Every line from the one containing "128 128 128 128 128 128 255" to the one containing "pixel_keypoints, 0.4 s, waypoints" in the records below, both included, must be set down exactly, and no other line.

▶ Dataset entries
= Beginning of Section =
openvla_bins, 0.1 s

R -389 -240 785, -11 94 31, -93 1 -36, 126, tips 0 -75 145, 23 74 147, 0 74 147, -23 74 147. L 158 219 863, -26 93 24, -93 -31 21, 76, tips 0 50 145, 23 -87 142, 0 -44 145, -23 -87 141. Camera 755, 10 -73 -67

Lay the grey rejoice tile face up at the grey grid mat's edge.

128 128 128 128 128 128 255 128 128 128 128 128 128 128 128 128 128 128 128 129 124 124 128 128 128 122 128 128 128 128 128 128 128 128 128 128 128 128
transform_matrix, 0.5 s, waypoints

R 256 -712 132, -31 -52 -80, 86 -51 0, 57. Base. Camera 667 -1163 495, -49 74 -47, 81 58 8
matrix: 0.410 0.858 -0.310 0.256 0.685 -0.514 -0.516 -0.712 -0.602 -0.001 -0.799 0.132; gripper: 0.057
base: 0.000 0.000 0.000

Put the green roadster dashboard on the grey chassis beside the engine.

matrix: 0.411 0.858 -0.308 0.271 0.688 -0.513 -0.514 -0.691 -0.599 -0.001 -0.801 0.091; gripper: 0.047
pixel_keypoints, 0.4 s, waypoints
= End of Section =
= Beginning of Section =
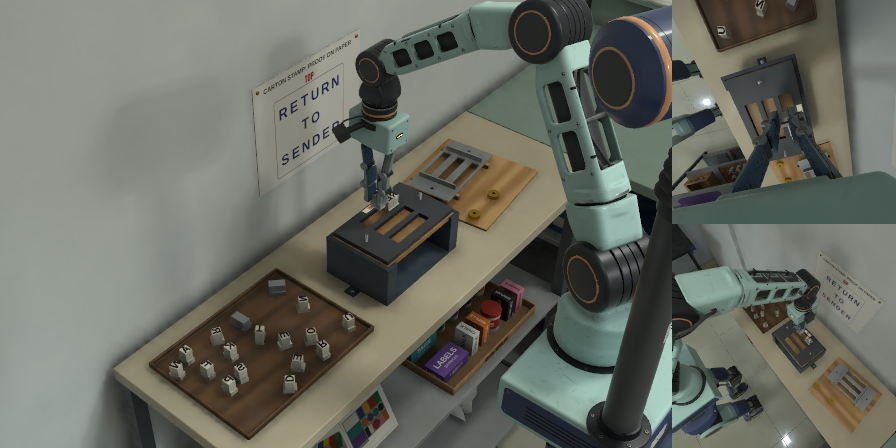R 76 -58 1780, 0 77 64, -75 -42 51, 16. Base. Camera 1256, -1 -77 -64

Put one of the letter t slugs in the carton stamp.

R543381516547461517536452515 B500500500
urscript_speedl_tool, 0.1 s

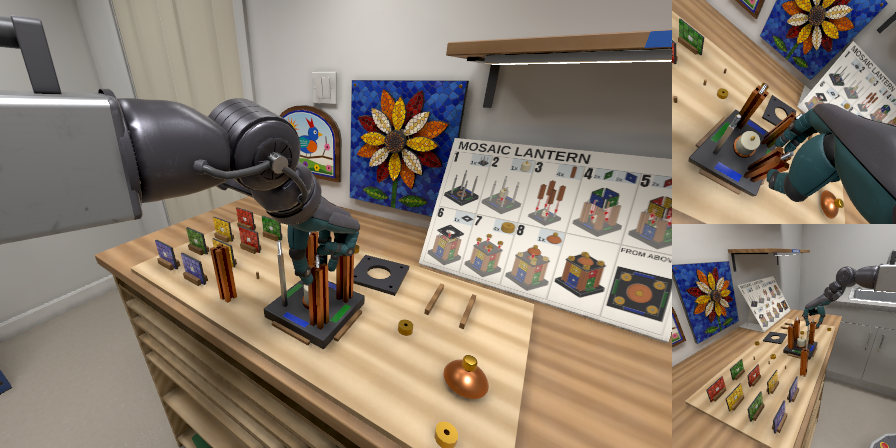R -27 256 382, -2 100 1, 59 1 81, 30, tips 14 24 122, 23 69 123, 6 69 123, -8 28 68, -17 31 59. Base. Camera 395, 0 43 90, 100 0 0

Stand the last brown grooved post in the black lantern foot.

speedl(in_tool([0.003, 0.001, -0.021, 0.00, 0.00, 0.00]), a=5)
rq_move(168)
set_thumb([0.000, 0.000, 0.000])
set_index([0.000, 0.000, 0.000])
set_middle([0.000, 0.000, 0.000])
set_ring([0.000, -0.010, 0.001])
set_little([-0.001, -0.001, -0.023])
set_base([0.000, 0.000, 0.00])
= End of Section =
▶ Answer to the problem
128 128 128 128 128 128 255 128 128 128 128 128 128 128 128 128 128 128 128 129 124 124 128 128 128 122 128 128 128 128 128 128 128 128 128 128 128 128
transform_matrix, 0.5 s, waypoints

R 256 -712 132, -31 -52 -80, 86 -51 0, 57. Base. Camera 667 -1163 495, -49 74 -47, 81 58 8
matrix: 0.410 0.858 -0.310 0.256 0.685 -0.514 -0.516 -0.712 -0.602 -0.001 -0.799 0.132; gripper: 0.057
base: 0.000 0.000 0.000

Put the green roadster dashboard on the grey chassis beside the engine.

matrix: 0.411 0.858 -0.308 0.271 0.688 -0.513 -0.514 -0.691 -0.599 -0.001 -0.801 0.091; gripper: 0.047
pixel_keypoints, 0.4 s, waypoints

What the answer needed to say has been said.